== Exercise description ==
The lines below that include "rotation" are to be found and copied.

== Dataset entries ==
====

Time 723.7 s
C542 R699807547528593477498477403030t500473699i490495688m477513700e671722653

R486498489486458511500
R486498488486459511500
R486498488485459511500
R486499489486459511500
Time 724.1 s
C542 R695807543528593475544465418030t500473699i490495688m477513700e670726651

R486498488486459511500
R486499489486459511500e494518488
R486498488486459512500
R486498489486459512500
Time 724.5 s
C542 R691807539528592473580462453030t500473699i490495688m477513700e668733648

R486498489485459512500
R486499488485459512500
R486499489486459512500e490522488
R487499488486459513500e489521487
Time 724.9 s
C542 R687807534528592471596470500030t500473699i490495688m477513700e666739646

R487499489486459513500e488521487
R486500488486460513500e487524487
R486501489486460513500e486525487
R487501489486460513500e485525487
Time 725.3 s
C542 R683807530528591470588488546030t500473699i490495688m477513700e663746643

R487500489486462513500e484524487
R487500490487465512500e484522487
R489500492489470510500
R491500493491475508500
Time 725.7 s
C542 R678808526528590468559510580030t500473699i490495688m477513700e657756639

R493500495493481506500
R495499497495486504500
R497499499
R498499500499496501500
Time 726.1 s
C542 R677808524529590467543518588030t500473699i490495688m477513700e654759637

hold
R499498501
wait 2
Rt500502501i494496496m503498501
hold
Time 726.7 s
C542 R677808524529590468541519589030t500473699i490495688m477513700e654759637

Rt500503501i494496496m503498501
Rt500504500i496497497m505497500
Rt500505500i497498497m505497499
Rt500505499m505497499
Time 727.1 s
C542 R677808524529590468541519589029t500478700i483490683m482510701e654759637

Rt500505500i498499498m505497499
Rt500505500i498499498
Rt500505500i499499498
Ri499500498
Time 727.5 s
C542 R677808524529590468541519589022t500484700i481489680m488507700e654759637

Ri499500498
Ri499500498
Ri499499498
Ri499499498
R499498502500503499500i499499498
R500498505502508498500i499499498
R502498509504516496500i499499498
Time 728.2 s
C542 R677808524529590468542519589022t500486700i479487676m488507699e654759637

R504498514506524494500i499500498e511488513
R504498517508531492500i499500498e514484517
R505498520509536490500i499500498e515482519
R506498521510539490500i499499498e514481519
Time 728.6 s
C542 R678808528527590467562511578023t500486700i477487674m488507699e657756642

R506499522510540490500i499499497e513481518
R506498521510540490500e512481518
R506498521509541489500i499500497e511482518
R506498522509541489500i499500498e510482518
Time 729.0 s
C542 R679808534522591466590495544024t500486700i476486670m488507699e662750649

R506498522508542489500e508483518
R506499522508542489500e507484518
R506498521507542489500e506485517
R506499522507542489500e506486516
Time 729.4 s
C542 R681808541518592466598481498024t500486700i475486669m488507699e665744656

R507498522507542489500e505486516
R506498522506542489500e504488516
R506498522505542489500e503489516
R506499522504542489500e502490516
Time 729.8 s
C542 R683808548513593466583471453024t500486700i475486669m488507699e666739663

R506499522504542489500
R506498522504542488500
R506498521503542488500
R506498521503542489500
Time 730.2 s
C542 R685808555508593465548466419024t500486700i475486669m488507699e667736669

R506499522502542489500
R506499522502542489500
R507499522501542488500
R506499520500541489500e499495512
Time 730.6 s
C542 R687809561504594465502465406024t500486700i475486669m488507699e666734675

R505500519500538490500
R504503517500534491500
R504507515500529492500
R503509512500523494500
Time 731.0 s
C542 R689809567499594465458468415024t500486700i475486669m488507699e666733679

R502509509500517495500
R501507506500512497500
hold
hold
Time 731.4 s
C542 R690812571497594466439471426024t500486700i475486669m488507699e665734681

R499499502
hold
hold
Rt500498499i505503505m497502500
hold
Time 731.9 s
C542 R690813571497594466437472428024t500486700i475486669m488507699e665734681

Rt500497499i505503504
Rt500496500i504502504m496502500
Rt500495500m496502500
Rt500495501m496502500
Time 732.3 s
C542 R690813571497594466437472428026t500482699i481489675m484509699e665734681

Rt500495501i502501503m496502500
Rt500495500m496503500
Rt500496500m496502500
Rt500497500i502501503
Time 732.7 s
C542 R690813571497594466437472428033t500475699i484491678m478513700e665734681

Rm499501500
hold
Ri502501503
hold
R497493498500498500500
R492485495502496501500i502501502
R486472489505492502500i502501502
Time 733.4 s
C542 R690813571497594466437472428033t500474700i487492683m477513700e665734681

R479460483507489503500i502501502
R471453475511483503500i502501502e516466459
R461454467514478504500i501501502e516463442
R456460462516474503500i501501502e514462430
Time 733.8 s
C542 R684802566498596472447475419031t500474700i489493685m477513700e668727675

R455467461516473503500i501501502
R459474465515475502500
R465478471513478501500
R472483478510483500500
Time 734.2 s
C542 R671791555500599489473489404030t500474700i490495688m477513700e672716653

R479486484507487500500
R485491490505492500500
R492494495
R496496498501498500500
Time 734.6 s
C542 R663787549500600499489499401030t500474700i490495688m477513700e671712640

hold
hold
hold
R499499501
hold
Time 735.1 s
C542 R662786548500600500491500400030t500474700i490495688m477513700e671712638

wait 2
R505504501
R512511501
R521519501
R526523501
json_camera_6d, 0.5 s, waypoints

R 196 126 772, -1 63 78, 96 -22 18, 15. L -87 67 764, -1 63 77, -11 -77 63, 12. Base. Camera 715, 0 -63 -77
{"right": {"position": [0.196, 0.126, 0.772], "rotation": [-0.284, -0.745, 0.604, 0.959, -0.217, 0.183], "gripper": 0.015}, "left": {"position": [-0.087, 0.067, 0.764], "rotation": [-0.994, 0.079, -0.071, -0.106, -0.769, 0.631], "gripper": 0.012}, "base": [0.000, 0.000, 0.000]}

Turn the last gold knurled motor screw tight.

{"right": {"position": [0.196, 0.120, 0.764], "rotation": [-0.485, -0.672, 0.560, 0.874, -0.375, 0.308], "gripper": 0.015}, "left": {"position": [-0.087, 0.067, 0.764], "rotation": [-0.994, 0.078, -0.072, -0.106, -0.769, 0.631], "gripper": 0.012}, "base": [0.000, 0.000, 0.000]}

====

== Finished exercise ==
{"right": {"position": [0.196, 0.126, 0.772], "rotation": [-0.284, -0.745, 0.604, 0.959, -0.217, 0.183], "gripper": 0.015}, "left": {"position": [-0.087, 0.067, 0.764], "rotation": [-0.994, 0.079, -0.071, -0.106, -0.769, 0.631], "gripper": 0.012}, "base": [0.000, 0.000, 0.000]}
{"right": {"position": [0.196, 0.120, 0.764], "rotation": [-0.485, -0.672, 0.560, 0.874, -0.375, 0.308], "gripper": 0.015}, "left": {"position": [-0.087, 0.067, 0.764], "rotation": [-0.994, 0.078, -0.072, -0.106, -0.769, 0.631], "gripper": 0.012}, "base": [0.000, 0.000, 0.000]}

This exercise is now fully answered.